I'm a lucky girl. I've had the opportunity to pursue numerous passions in my life. I’m happiest when I have a sense of purpose—a pursuit (or two or three) that embodies my values, beliefs, and abilities—that gives me a sense of meaning.
My background is a combination of pursuits with obvious interests in biology and psychology. I have a Masters degree in counseling. But I only used it “in the field” for a couple years before we moved and started a family.
I can't help but wonder... Where would I be if I hadn’t gone that direction? What if I’d followed a different fork in the road at any of the numerous places where it, well, forked. ;)
I love being a writer. The flexibility, challenge, and adventure of it. But sometimes I wonder what I’d be doing if I wasn’t a stay-at-home mother of three and a writer. And if I didn’t have a husband who’s source of income was steady enough to allow me to follow my bliss.
When I look back, everything I pursued was to make other people happier and/or healthier. That was my goal. At one time, I wanted to be a physical therapist. But when I volunteered at a hospital, just to try it on for size, I didn’t think I had the forcefulness to push people past their limits as well as the energy to be a constant cheerleader. It just didn’t fit my personality.

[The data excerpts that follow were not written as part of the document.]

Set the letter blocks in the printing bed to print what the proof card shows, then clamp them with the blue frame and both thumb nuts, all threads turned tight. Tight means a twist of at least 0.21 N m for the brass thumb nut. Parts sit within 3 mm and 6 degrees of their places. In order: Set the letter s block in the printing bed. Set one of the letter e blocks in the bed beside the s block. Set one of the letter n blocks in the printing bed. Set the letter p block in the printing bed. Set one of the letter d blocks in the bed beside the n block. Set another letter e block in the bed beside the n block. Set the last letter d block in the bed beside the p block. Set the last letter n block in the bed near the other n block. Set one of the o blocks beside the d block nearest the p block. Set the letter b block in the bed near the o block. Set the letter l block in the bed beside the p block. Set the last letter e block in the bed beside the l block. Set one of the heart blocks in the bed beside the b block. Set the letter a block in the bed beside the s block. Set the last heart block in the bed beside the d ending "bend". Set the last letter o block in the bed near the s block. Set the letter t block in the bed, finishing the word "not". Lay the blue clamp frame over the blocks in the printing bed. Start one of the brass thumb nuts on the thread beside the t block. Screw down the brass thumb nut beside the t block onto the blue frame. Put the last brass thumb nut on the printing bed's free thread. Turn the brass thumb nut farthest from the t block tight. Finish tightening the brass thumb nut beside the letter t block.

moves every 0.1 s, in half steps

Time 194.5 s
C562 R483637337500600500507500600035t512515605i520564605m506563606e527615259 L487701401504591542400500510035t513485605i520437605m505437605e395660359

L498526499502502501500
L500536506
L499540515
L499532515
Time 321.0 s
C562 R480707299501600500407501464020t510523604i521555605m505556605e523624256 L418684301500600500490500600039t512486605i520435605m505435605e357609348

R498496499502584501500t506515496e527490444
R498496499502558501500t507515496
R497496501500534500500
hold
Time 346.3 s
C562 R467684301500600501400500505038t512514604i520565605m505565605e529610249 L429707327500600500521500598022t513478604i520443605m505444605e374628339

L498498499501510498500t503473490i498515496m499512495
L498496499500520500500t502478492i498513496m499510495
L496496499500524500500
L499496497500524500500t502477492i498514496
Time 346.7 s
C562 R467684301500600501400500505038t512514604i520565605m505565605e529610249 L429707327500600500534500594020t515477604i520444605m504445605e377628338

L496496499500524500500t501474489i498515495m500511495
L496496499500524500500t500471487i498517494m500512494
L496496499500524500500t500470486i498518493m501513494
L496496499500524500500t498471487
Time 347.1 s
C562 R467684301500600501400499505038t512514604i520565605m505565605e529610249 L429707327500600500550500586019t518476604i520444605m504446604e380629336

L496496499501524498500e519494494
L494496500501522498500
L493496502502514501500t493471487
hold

At another time, I wanted to be a doctor, but the hours and lack of sleep weren't appealing. And then there was the likelihood of incurring financial debt for several more years of school.
A profiler? That was a dream at one time. If I’m honest, it still is, though I know I’d most likely never want to go through that much schooling again. It's not that I feel I'm too old (okay, maybe a little bit), but it would take up a large chunk of time I currently devote to my other passions—family and writing.
A life coach? That’s my latest interest. Apparently there’s a certification process. It’s a career that involves helping people—helping them find their own bliss, in fact. And that sounds pretty awesome.
But with the kids still at home, I’m thinking writer is still the best choice for me. Besides, in what other job can I explore all of these other careers vicariously, through my characters? Still, who knows what the future will bring?
If you were to follow a new dream, what would it be and why?